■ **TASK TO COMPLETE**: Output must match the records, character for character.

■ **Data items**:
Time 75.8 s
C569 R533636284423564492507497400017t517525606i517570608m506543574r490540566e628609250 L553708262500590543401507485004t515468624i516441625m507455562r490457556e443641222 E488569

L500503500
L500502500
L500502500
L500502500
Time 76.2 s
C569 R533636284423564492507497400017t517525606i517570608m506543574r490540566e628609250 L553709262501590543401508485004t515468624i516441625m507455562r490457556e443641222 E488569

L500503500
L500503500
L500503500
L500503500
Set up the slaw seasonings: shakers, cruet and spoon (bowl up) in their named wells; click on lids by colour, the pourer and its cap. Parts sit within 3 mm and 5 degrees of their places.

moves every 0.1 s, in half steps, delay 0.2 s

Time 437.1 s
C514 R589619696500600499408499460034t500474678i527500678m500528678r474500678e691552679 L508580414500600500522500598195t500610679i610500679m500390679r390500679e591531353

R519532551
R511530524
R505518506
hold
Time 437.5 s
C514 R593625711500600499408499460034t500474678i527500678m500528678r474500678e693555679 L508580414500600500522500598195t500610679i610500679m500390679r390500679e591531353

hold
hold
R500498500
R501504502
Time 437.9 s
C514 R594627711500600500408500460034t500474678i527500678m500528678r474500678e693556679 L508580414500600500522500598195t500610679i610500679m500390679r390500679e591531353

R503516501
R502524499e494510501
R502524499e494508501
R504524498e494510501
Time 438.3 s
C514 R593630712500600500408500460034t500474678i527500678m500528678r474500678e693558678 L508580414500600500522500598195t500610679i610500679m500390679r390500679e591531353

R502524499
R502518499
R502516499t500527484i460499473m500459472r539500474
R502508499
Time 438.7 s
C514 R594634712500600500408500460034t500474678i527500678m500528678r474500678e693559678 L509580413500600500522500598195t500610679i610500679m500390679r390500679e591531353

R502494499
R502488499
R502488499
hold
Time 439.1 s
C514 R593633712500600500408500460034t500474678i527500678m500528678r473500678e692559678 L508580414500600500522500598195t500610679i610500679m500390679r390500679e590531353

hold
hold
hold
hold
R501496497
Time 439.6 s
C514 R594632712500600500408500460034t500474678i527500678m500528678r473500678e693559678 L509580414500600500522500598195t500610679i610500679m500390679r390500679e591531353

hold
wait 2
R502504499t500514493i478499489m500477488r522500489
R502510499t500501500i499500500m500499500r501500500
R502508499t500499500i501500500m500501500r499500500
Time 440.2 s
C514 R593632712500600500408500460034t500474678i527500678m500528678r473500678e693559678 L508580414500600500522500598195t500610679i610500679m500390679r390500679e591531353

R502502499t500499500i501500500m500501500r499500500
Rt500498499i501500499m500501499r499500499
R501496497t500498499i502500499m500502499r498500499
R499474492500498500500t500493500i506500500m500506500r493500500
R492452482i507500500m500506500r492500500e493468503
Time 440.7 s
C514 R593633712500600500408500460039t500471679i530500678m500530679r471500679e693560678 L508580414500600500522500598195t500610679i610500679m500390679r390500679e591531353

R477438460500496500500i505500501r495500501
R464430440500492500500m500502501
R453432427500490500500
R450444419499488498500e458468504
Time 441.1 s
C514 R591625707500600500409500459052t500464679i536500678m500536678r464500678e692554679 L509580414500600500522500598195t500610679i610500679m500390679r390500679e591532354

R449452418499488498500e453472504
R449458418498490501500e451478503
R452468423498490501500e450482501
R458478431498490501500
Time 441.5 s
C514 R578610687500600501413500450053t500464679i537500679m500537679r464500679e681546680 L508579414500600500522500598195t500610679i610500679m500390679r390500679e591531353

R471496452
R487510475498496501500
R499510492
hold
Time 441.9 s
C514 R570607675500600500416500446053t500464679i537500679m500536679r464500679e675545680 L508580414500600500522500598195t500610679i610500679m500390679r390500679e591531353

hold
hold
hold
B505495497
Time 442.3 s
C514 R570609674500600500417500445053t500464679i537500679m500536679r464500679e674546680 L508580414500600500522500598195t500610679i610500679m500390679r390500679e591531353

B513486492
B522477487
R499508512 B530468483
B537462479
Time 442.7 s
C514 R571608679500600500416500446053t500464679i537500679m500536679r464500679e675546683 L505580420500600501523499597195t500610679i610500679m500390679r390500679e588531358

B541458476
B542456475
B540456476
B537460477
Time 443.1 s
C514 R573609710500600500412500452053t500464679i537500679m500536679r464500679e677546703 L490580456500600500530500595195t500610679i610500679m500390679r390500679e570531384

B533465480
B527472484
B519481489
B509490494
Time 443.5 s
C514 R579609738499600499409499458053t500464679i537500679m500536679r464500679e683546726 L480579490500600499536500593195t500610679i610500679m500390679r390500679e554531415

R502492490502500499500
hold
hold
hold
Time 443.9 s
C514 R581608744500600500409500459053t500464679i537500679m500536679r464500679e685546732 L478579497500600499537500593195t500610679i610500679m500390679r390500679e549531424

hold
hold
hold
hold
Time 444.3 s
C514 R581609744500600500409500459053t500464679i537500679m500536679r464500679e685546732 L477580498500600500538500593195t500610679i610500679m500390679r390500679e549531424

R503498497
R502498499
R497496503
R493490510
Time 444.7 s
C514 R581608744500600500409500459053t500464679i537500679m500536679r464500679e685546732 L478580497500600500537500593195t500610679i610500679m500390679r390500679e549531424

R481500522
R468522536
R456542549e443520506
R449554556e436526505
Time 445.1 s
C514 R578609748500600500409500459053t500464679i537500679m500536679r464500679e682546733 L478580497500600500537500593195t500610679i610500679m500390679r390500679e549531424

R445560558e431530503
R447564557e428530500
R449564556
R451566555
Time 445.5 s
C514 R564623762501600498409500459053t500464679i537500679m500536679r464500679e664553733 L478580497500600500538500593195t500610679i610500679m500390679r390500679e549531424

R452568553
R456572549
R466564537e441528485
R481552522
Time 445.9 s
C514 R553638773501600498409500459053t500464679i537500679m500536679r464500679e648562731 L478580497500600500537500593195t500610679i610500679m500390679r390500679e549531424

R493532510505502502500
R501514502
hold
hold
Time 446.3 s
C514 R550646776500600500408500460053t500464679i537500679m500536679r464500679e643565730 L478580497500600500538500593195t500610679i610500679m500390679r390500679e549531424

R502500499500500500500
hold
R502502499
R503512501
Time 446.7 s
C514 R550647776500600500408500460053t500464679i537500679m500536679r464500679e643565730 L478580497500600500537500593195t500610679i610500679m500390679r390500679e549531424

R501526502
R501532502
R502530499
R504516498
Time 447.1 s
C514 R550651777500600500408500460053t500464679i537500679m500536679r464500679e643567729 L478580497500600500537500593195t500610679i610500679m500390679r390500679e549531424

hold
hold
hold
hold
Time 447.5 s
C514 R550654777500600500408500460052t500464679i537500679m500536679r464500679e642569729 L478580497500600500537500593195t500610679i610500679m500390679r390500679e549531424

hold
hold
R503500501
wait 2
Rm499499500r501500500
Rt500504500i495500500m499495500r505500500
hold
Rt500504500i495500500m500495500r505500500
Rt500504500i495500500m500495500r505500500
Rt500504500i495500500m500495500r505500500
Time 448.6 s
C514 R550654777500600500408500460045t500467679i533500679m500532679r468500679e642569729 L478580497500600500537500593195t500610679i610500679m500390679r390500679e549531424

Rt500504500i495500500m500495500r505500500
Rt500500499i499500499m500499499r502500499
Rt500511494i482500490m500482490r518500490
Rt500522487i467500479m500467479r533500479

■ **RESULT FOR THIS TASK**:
Time 75.8 s
C569 R533636284423564492507497400017t517525606i517570608m506543574r490540566e628609250 L553708262500590543401507485004t515468624i516441625m507455562r490457556e443641222 E488569

L500503500
L500502500
L500502500
L500502500
Time 76.2 s
C569 R533636284423564492507497400017t517525606i517570608m506543574r490540566e628609250 L553709262501590543401508485004t515468624i516441625m507455562r490457556e443641222 E488569

L500503500
L500503500
L500503500
L500503500
Set up the slaw seasonings: shakers, cruet and spoon (bowl up) in their named wells; click on lids by colour, the pourer and its cap. Parts sit within 3 mm and 5 degrees of their places.

moves every 0.1 s, in half steps, delay 0.2 s

Time 437.1 s
C514 R589619696500600499408499460034t500474678i527500678m500528678r474500678e691552679 L508580414500600500522500598195t500610679i610500679m500390679r390500679e591531353

R519532551
R511530524
R505518506
hold
Time 437.5 s
C514 R593625711500600499408499460034t500474678i527500678m500528678r474500678e693555679 L508580414500600500522500598195t500610679i610500679m500390679r390500679e591531353

hold
hold
R500498500
R501504502
Time 437.9 s
C514 R594627711500600500408500460034t500474678i527500678m500528678r474500678e693556679 L508580414500600500522500598195t500610679i610500679m500390679r390500679e591531353

R503516501
R502524499e494510501
R502524499e494508501
R504524498e494510501
Time 438.3 s
C514 R593630712500600500408500460034t500474678i527500678m500528678r474500678e693558678 L508580414500600500522500598195t500610679i610500679m500390679r390500679e591531353

R502524499
R502518499
R502516499t500527484i460499473m500459472r539500474
R502508499
Time 438.7 s
C514 R594634712500600500408500460034t500474678i527500678m500528678r474500678e693559678 L509580413500600500522500598195t500610679i610500679m500390679r390500679e591531353

R502494499
R502488499
R502488499
hold
Time 439.1 s
C514 R593633712500600500408500460034t500474678i527500678m500528678r473500678e692559678 L508580414500600500522500598195t500610679i610500679m500390679r390500679e590531353

hold
hold
hold
hold
R501496497
Time 439.6 s
C514 R594632712500600500408500460034t500474678i527500678m500528678r473500678e693559678 L509580414500600500522500598195t500610679i610500679m500390679r390500679e591531353

hold
wait 2
R502504499t500514493i478499489m500477488r522500489
R502510499t500501500i499500500m500499500r501500500
R502508499t500499500i501500500m500501500r499500500
Time 440.2 s
C514 R593632712500600500408500460034t500474678i527500678m500528678r473500678e693559678 L508580414500600500522500598195t500610679i610500679m500390679r390500679e591531353

R502502499t500499500i501500500m500501500r499500500
Rt500498499i501500499m500501499r499500499
R501496497t500498499i502500499m500502499r498500499
R499474492500498500500t500493500i506500500m500506500r493500500
R492452482i507500500m500506500r492500500e493468503
Time 440.7 s
C514 R593633712500600500408500460039t500471679i530500678m500530679r471500679e693560678 L508580414500600500522500598195t500610679i610500679m500390679r390500679e591531353

R477438460500496500500i505500501r495500501
R464430440500492500500m500502501
R453432427500490500500
R450444419499488498500e458468504
Time 441.1 s
C514 R591625707500600500409500459052t500464679i536500678m500536678r464500678e692554679 L509580414500600500522500598195t500610679i610500679m500390679r390500679e591532354

R449452418499488498500e453472504
R449458418498490501500e451478503
R452468423498490501500e450482501
R458478431498490501500
Time 441.5 s
C514 R578610687500600501413500450053t500464679i537500679m500537679r464500679e681546680 L508579414500600500522500598195t500610679i610500679m500390679r390500679e591531353

R471496452
R487510475498496501500
R499510492
hold
Time 441.9 s
C514 R570607675500600500416500446053t500464679i537500679m500536679r464500679e675545680 L508580414500600500522500598195t500610679i610500679m500390679r390500679e591531353

hold
hold
hold
B505495497
Time 442.3 s
C514 R570609674500600500417500445053t500464679i537500679m500536679r464500679e674546680 L508580414500600500522500598195t500610679i610500679m500390679r390500679e591531353

B513486492
B522477487
R499508512 B530468483
B537462479
Time 442.7 s
C514 R571608679500600500416500446053t500464679i537500679m500536679r464500679e675546683 L505580420500600501523499597195t500610679i610500679m500390679r390500679e588531358

B541458476
B542456475
B540456476
B537460477
Time 443.1 s
C514 R573609710500600500412500452053t500464679i537500679m500536679r464500679e677546703 L490580456500600500530500595195t500610679i610500679m500390679r390500679e570531384

B533465480
B527472484
B519481489
B509490494
Time 443.5 s
C514 R579609738499600499409499458053t500464679i537500679m500536679r464500679e683546726 L480579490500600499536500593195t500610679i610500679m500390679r390500679e554531415

R502492490502500499500
hold
hold
hold
Time 443.9 s
C514 R581608744500600500409500459053t500464679i537500679m500536679r464500679e685546732 L478579497500600499537500593195t500610679i610500679m500390679r390500679e549531424

hold
hold
hold
hold
Time 444.3 s
C514 R581609744500600500409500459053t500464679i537500679m500536679r464500679e685546732 L477580498500600500538500593195t500610679i610500679m500390679r390500679e549531424

R503498497
R502498499
R497496503
R493490510
Time 444.7 s
C514 R581608744500600500409500459053t500464679i537500679m500536679r464500679e685546732 L478580497500600500537500593195t500610679i610500679m500390679r390500679e549531424

R481500522
R468522536
R456542549e443520506
R449554556e436526505
Time 445.1 s
C514 R578609748500600500409500459053t500464679i537500679m500536679r464500679e682546733 L478580497500600500537500593195t500610679i610500679m500390679r390500679e549531424

R445560558e431530503
R447564557e428530500
R449564556
R451566555
Time 445.5 s
C514 R564623762501600498409500459053t500464679i537500679m500536679r464500679e664553733 L478580497500600500538500593195t500610679i610500679m500390679r390500679e549531424

R452568553
R456572549
R466564537e441528485
R481552522
Time 445.9 s
C514 R553638773501600498409500459053t500464679i537500679m500536679r464500679e648562731 L478580497500600500537500593195t500610679i610500679m500390679r390500679e549531424

R493532510505502502500
R501514502
hold
hold
Time 446.3 s
C514 R550646776500600500408500460053t500464679i537500679m500536679r464500679e643565730 L478580497500600500538500593195t500610679i610500679m500390679r390500679e549531424

R502500499500500500500
hold
R502502499
R503512501
Time 446.7 s
C514 R550647776500600500408500460053t500464679i537500679m500536679r464500679e643565730 L478580497500600500537500593195t500610679i610500679m500390679r390500679e549531424

R501526502
R501532502
R502530499
R504516498
Time 447.1 s
C514 R550651777500600500408500460053t500464679i537500679m500536679r464500679e643567729 L478580497500600500537500593195t500610679i610500679m500390679r390500679e549531424

hold
hold
hold
hold
Time 447.5 s
C514 R550654777500600500408500460052t500464679i537500679m500536679r464500679e642569729 L478580497500600500537500593195t500610679i610500679m500390679r390500679e549531424

hold
hold
R503500501
wait 2
Rm499499500r501500500
Rt500504500i495500500m499495500r505500500
hold
Rt500504500i495500500m500495500r505500500
Rt500504500i495500500m500495500r505500500
Rt500504500i495500500m500495500r505500500
Time 448.6 s
C514 R550654777500600500408500460045t500467679i533500679m500532679r468500679e642569729 L478580497500600500537500593195t500610679i610500679m500390679r390500679e549531424

Rt500504500i495500500m500495500r505500500
Rt500500499i499500499m500499499r502500499
Rt500511494i482500490m500482490r518500490
Rt500522487i467500479m500467479r533500479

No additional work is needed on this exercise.